The Misconceptions About Depression

I woke up with my eyes almost swollen shut. I cried myself to sleep and had only gotten a hour or two of rest. I was exhausted physically, mentally and emotionally. I was exhausted in every way a person could be.

The night before, I had planned to commit suicide. I had been struggling with depression (something I’ve talked about here) and couldn’t handle it anymore. However, thankfully, I didn’t go through with it. I emailed my college’s counseling center asking for help and cried the night away. Once I woke up, I immediately checked my email. Sure enough, there was an email from the counseling center. There in that tiny little dorm room, I decided to address my mental health issues that I had ignored for months in fear that it meant I was “crazy.”

I also decided that day that once I got healthy again, I would tell my story in hope to help others and end the stigma surrounding mental health issues. This week is Suicide Prevention Week. The leading cause of suicide is untreated depression. Talking to people about this topic, I realized there are a lot of misconceptions about depression.
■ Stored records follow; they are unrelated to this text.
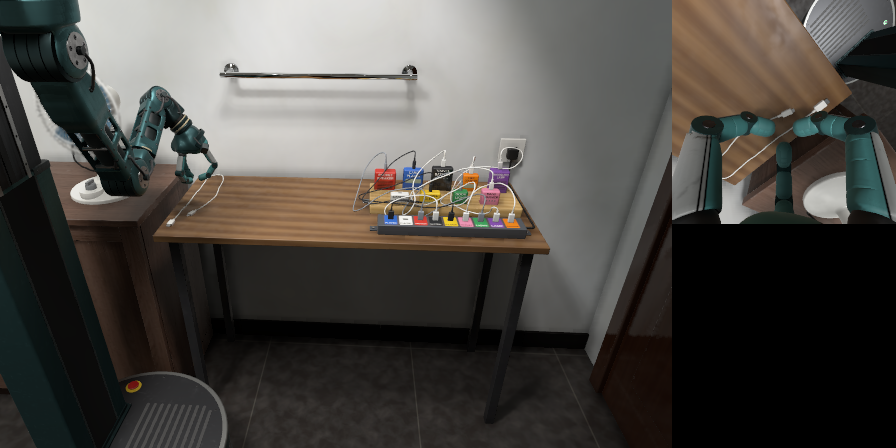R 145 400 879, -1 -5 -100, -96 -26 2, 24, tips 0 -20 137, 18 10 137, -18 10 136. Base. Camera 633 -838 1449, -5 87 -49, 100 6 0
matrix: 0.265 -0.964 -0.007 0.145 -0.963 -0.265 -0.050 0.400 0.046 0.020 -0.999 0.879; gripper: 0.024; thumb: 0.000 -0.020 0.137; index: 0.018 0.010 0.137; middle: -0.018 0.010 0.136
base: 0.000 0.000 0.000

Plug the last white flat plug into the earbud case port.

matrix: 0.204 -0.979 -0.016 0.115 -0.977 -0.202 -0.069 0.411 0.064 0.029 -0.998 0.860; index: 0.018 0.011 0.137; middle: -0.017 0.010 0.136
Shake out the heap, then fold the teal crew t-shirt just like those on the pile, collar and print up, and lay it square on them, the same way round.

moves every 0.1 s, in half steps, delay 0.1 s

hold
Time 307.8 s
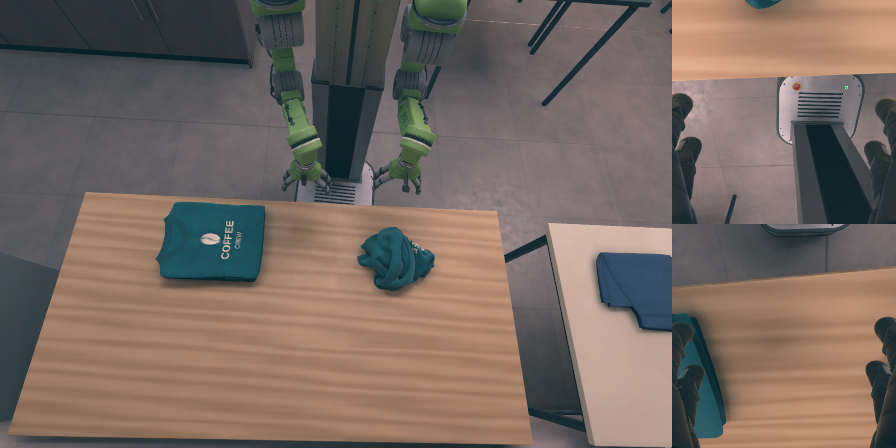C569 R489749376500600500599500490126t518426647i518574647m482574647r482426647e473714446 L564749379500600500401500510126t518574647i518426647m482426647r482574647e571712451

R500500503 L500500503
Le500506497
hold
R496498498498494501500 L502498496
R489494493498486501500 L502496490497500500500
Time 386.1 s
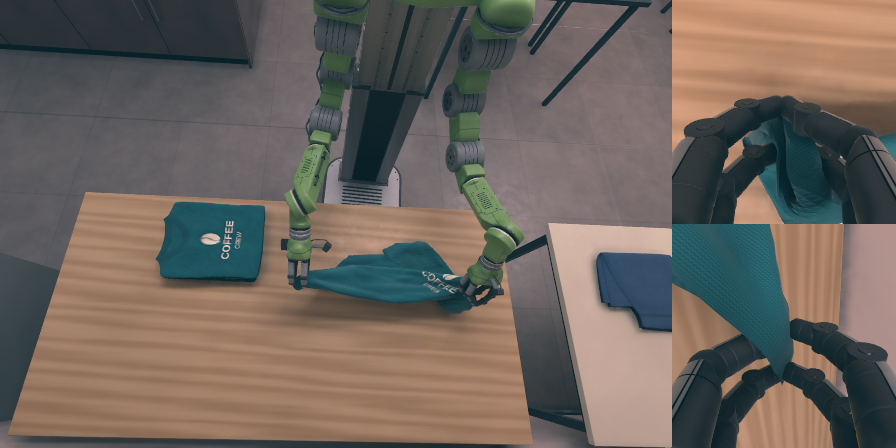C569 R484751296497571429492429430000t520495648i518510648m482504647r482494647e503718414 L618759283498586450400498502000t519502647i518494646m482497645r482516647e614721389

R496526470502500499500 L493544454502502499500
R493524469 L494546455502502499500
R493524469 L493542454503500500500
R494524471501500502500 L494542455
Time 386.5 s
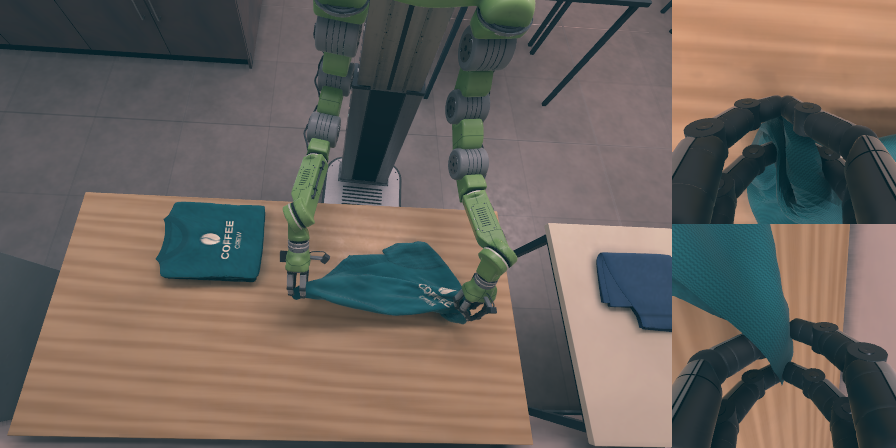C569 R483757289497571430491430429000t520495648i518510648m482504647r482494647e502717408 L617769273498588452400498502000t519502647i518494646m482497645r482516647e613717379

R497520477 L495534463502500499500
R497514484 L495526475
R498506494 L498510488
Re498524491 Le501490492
No, I can’t just get over it.

No matter how many times you tell someone to “just get over,” they can’t. It’s not that simple. Someone who is suffering from clinical depression can’t decide one day to just forget about it. It’s going to take time, professional help and sometimes even meds. Furthermore, you telling someone to get over it isn’t helpful. It makes me them feel like a burden and who really wants to feel like a burden?

Taking anti-depressants doesn’t mean you are weak.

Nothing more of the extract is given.